Le général ne fut pas insensible à ces raisons ; il se transporta donc en Amérique avec les dépouilles de Cypre. Le comité du musée n’avait pas en caisse les fonds qu’exigeait cet achat ; pendant qu’il ouvrait une souscription nouvelle destinée à les lui procurer, M. John Taylor Johnston lui en fît l’avance, et la collection fut acquise, en 1873, pour la somme de 61,000 dollars, environ 320,250 francs. Elle était alors composée d’environ dix mille pièces[1] ; afin de pouvoir mettre sous les yeux du public au moins les plus importantes, le comité prit aussitôt en location, pour cinq ans, la Douglas mansion, dans la quatorzième rue. En 1872, 500,000 dollars avaient été votés par la législature de l’état de New-York pour la construction d’un musée dans le Central-Park, et la ville avait donné les terrains ; mais on en était encore à dresser et à discuter les plans. La construction ne fut commencée qu’en 1874, et les travaux ne seront achevés, selon toute apparence, qu’en 1879. Il fallait donc en attendant pourvoir aux nécessités d’un établissement provisoire ; le meilleur moyen de flatter l’amour-propre et de stimuler la libéralité des souscripteurs, c’était de leur montrer quel parti leurs mandataires avaient tiré de l’argent qu’ils avaient reçu, comment ils s’en étaient servis pour dérober à l’Europe des richesses que celle-ci ne se consolerait point d’avoir perdues sans retour.

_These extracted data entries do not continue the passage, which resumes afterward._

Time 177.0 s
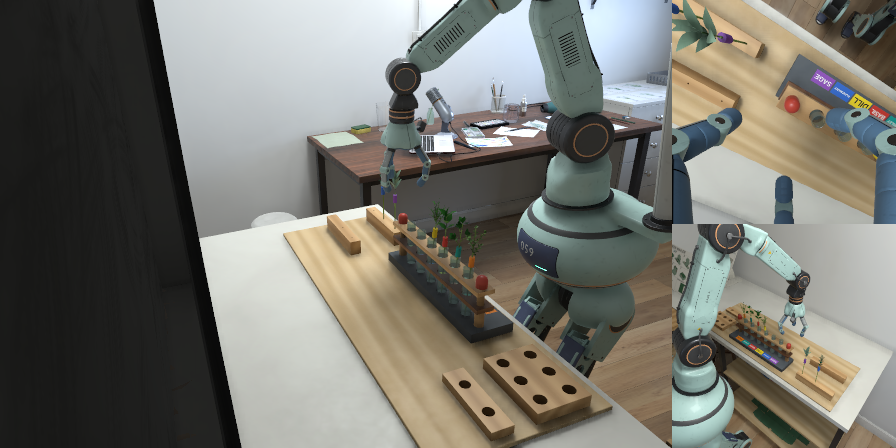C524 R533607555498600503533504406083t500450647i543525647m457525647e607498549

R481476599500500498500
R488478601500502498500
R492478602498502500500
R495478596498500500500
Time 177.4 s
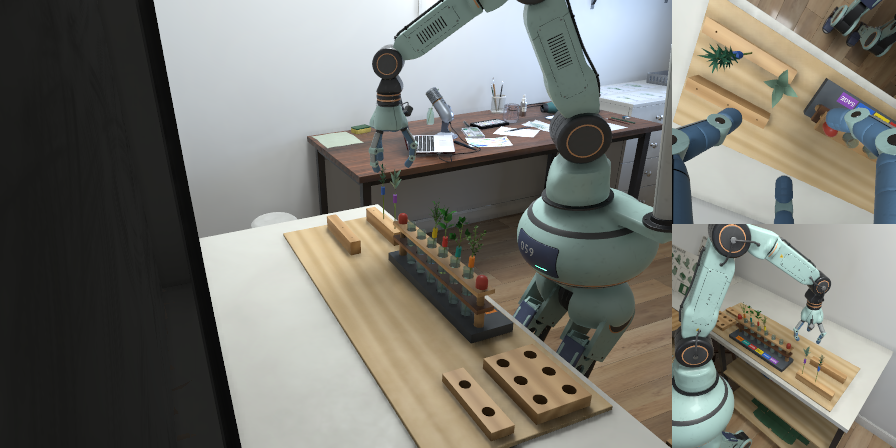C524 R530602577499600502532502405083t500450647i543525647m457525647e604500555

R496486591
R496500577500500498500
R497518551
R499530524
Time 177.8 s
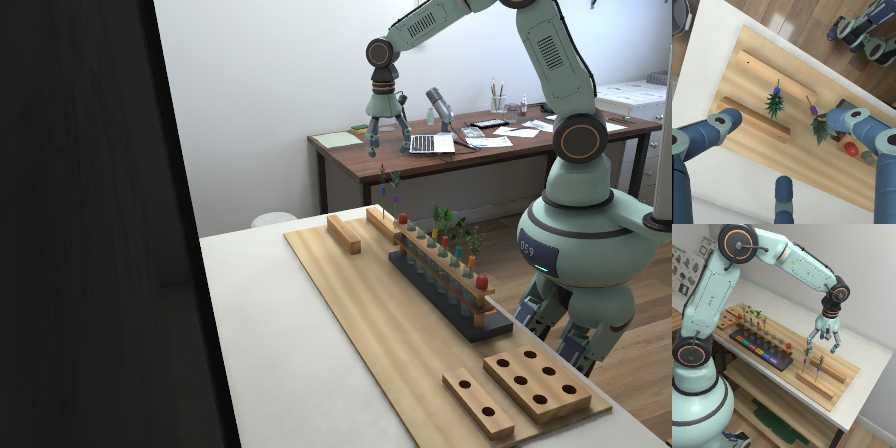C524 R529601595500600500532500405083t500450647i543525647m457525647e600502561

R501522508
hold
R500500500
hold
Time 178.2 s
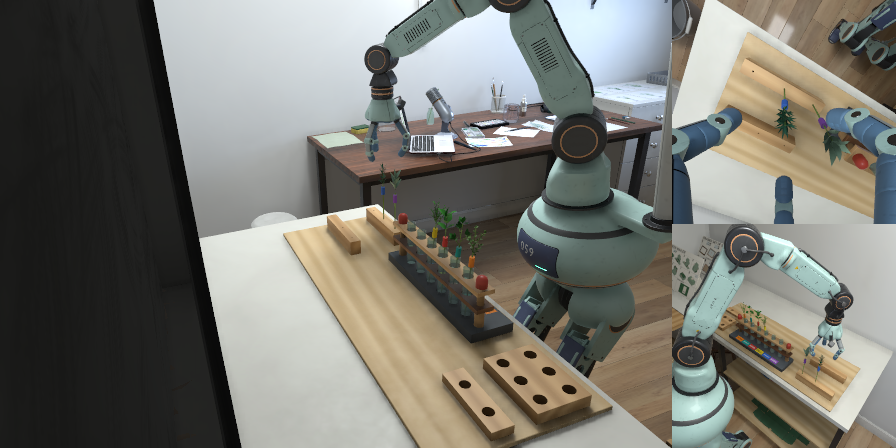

Les trustees, encouragés par le succès, avaient poussé plus loin encore leur ambition. Le général retournait à son poste ; il fut convenu avec lui qu’il recommencerait, sur une grande échelle, de nouvelles fouilles. Les frais en seraient supportés par le Musée métropolitain, auquel appartiendrait tout ce qu’elles produiraient. La terrible crise financière qui sévit bientôt après sur les États-Unis força le comité à renoncer aux charges et aux avantages de cette

  1. Elle ne comprenait pas tous les objets, sans exception, qui avaient été trouvés par M. de Cesnola depuis son arrivée dans l’île ; pour fournir aux frais de ces fouilles, celui-ci avait, à diverses reprises, fait des ventes partielles à Paris, à Londres et à Berlin ; ainsi j’ai sous les yeux le catalogue rédigé par M. Froohner en vue d’une vente qui eut lieu en mars 1870. Il porte pour titre : Antiquités cypriotes provenant des fouilles faites en 1868 par M. de Cesnola. D’ailleurs toutes ces cessions n’avaient guère porté que sur des monumens de petite dimension ; les grandes figures sont toutes en Amérique.